Anybody who predicted that Syria would remain immune to the wave of unrest sweeping the Arab world since last December was in for a big surprise last week as violent demonstrations ripped through the southern town of Daraa, near the border with Jordan. It immediately snowballed into other towns and cities throughout Syria, reaching the port city of Latakia, Homs in the Syrian midland, and Damascus.
In most places, the demonstrators were chanting, "God, Freedom, Syria." Demonstrating peacefully is a constitutionally guaranteed right, and nobody knows how effective it can be better than the Baathists themselves, who used street power back in the 1950s (before they came to power) to bring down one government after another, literarily leading Syria towards union with Egypt in 1958.
One needs to differentiate, however, between peaceful demonstrators demanding legitimate political change, and violent ones creating nothing but chaos. In some parts of Syria, the demonstrators were indeed peaceful and legitimate. Opening fire at them was a grave error that needs to be punished.
In Homs and Latakia, however, the demonstrations were violent. There were no legitimate political demands in those two cities, but rather, nothing but the mob taking to the streets, eager to strike, loot, and vandalise.
That too is a crime that needs to be punished — and international media has sadly not differentiated between the two kinds of demonstrators. Even countries with the healthiest democratic systems do not tolerate street violence and mob rule.
When it comes to politics, the list of demands is long and legitimate: Lifting martial law that has been imposed on Syria since the Baathists came to power in 1963, allowing for political pluralism, ending arbitrary arrests, releasing political prisoners, calling for a free press, combating corruption, and changing the unpopular cabinet of Prime Minister Naji Al Otari, which has been in power since 2003.
Next summer there will be parliamentary elections in Syria and people are demanding that these elections be free and democratic, regardless of who wins a majority of seats. The pre-set quota of the Baath Party and its sister socialist parties in the National Progressive Front (NPF) needs to be cancelled, and similar transparency needs to prevail in the upcoming municipality elections. Additionally there needs to be a major face-lift of the judiciary and in the educational system.
Last Thursday, President Bashar Al Assad's senior political adviser Bouthaina Shaaban said that the political demands were legitimate, stressing that peaceful demonstrations will be tolerated — but not violent ones.
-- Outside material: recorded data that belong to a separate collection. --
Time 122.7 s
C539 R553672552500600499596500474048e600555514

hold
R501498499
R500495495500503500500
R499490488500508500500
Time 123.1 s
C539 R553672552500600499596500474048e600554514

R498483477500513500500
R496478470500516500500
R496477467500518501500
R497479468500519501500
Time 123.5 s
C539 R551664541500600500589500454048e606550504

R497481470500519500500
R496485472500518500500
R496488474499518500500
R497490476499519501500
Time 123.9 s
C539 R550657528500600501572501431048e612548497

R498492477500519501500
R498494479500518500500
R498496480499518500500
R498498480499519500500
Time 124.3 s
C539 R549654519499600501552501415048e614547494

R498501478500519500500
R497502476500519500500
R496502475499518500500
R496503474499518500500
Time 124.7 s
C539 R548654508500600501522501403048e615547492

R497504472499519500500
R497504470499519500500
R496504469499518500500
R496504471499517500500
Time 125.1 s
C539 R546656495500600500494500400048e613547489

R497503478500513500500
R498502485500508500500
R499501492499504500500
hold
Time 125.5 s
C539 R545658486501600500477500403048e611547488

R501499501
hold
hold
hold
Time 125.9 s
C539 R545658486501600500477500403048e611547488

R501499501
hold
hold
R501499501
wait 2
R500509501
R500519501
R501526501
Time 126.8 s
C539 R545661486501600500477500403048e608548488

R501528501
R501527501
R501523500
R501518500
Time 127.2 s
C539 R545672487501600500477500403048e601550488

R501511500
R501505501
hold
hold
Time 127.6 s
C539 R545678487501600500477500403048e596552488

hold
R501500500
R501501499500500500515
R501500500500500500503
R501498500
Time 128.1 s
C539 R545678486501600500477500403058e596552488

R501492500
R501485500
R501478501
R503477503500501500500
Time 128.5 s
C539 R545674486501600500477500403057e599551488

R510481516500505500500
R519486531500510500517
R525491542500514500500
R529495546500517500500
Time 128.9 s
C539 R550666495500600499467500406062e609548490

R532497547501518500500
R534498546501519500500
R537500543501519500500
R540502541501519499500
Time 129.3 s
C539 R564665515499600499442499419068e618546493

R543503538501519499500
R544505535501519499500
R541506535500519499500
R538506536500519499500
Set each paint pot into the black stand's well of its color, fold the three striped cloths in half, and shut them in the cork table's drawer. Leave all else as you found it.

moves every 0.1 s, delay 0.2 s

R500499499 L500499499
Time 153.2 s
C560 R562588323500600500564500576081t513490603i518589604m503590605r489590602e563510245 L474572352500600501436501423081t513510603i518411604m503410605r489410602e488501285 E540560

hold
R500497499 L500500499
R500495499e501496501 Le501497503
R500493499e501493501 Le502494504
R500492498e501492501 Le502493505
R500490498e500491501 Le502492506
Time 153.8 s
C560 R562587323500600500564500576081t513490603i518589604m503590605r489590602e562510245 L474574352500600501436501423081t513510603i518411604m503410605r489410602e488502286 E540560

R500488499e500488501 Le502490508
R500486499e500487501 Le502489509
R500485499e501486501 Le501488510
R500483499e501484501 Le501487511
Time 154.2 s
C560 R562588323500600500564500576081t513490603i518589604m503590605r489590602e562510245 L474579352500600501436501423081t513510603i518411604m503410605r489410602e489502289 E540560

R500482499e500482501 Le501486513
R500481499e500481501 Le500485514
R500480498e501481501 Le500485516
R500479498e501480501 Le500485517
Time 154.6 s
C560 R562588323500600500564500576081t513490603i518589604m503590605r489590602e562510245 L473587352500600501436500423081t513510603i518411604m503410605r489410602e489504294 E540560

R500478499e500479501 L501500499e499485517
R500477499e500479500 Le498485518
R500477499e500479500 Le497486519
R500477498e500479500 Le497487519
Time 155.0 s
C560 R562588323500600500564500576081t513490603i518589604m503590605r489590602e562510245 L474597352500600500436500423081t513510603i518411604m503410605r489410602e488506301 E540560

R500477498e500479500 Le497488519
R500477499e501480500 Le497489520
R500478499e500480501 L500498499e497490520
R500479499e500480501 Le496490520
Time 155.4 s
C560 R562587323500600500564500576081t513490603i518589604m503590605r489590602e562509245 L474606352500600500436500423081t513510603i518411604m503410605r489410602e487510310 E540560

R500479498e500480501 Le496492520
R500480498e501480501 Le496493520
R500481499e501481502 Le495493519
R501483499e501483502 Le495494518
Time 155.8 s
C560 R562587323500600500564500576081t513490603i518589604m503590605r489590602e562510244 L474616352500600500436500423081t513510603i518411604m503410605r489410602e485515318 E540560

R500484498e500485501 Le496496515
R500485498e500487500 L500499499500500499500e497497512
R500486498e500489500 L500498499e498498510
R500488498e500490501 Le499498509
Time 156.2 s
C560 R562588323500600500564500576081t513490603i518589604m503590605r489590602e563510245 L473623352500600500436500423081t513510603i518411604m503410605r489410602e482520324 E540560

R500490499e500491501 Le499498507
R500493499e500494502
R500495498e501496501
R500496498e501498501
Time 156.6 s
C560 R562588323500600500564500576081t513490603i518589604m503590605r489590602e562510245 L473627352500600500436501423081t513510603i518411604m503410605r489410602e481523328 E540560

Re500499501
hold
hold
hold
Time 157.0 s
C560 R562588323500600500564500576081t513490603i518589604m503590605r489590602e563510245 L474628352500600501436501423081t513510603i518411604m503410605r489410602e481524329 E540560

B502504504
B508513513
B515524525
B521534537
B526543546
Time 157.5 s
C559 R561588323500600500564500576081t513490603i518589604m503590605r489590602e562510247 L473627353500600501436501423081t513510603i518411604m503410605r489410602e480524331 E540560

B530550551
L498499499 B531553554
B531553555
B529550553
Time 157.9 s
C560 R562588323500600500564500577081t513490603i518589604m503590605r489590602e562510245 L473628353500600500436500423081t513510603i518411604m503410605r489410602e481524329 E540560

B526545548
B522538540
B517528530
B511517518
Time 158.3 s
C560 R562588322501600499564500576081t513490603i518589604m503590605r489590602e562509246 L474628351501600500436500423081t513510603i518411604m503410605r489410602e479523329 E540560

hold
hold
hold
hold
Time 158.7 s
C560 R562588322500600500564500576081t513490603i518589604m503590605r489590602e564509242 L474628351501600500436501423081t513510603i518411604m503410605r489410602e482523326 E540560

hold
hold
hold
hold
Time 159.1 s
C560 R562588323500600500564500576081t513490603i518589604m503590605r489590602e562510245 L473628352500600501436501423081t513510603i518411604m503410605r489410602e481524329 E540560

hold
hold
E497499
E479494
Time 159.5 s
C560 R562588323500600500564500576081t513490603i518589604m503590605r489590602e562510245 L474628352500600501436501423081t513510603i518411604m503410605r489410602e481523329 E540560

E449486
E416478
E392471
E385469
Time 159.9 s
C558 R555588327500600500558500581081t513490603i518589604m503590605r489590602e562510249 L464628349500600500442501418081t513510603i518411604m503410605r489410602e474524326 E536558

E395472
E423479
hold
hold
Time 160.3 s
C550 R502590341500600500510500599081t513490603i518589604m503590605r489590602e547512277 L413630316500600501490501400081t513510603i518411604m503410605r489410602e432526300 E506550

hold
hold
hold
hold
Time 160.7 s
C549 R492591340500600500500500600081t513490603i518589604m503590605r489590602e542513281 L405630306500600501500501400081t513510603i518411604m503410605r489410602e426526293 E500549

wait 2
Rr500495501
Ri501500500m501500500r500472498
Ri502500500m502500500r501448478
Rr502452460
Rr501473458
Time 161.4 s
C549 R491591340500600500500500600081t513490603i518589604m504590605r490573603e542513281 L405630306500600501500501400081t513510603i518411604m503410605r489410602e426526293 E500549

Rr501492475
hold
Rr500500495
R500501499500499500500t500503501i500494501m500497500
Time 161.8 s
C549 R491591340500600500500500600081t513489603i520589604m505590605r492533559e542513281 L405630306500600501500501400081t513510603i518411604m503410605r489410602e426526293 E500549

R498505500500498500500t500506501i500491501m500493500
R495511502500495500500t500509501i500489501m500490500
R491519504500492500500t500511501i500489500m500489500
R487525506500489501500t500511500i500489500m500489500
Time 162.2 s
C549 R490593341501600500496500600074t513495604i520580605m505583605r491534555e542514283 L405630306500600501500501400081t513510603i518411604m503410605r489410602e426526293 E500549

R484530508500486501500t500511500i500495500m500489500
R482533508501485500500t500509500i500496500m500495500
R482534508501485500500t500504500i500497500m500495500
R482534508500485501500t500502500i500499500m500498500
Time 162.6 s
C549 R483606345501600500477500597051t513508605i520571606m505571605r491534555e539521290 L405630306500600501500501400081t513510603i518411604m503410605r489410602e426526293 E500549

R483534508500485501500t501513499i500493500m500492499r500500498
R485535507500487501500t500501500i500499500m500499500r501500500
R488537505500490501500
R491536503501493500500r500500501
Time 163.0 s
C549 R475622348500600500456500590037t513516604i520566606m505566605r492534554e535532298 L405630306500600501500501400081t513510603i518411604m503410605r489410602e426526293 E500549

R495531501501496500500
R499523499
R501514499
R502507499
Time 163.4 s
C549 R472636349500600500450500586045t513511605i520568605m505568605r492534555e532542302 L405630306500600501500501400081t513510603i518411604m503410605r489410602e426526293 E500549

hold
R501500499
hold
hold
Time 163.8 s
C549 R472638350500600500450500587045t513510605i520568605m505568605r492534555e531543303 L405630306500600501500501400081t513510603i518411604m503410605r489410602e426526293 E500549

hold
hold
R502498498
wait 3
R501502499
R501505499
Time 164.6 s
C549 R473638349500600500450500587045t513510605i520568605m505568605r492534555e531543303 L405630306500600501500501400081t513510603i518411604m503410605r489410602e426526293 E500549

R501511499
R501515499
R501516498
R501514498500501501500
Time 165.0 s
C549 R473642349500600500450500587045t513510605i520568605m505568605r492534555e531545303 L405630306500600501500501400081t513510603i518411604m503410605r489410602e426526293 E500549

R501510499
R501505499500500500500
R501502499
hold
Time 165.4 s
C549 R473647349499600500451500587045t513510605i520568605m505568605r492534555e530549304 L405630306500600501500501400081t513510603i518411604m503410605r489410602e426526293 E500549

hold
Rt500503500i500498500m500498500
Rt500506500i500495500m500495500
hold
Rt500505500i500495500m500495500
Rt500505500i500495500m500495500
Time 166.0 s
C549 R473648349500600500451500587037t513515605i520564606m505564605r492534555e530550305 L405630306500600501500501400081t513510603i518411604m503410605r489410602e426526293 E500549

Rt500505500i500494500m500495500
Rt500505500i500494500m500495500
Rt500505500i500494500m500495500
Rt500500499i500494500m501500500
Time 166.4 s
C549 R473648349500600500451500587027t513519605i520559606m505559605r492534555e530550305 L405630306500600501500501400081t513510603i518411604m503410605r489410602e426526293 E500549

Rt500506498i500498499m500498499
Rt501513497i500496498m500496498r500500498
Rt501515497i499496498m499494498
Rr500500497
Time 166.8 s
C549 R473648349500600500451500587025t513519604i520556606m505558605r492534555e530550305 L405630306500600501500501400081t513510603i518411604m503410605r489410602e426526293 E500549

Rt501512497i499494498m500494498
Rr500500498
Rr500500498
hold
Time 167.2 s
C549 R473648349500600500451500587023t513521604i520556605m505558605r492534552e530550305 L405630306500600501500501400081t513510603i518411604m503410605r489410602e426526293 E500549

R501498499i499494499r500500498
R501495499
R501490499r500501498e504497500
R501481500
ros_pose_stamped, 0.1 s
She revealed a basket of reforms that included releasing all detainees arrested in the Daraa events, raising wages by up to 30 per cent, and promising to do away with martial law. She emphasised that Al Assad had given strict orders not to shoot at peaceful demonstrations, offered condolences for the senseless loss of life in both camps, and literarily, asked Syrians to give their government and president, the benefit of the doubt.
According to sources in Damascus, martial law will indeed be lifted soon, the Al Otari cabinet will be changed, and serious debate is under way about the future role — if any — of the Baath Party. Political parties, even those opposed to the Baath, will be allowed within the next 30 days, and a new media law allowing for more freedoms will also go into effect next April.
The people of Syria now have two paths ahead of them. One is that of Al Assad, which calls for calm, and offers far-reaching reforms that would completely face-lift and revamp the entire composition of the Syrian regime.
This path promises to maintain the security, secularism, and stability of Syria while championing an Arab nationalistic hallmark that upholds the resistance in Lebanon and Palestine — two topics that are dear to the hearts of grass roots Syrians.
This path promises democracy via the British model, through evolution not revolution. Understandably, many are restless and claim that some of these promises are not new and have been heard before during the Baath Congress of 2005.
Among other things, this path promises to grant citizenship to the hundreds of thousands of stateless Kurds who have lived and worked in Syria for decades, and pledges to continue combating extremist groups like Al Qaida. All of this needs to be done this week — not in the open-ended future.
The second path is that of chaos and a very uncertain future at the end of the tunnel. It calls for bringing down the regime, shattering Syria's tranquillity, and thrusting the nation into a very murky future.
Syrians have two roads to choose from — both being calculated gambles. In the first, they would be betting on Al Assad — who remains immensely popular among young Syrians — and it requires giving him the benefit of the doubt. The second path would be betting on the unknown — a street movement that doesn't have a clear command, vision, or agenda.
As a Syrian writer who has family in Syria I would take the first option and encourage others to do so. Al Assad should get the benefit of the doubt because I wish to see a Syria made politically, morally, economically and educationally better.
Sami Moubayed is editor-in-chief of Forward magazine.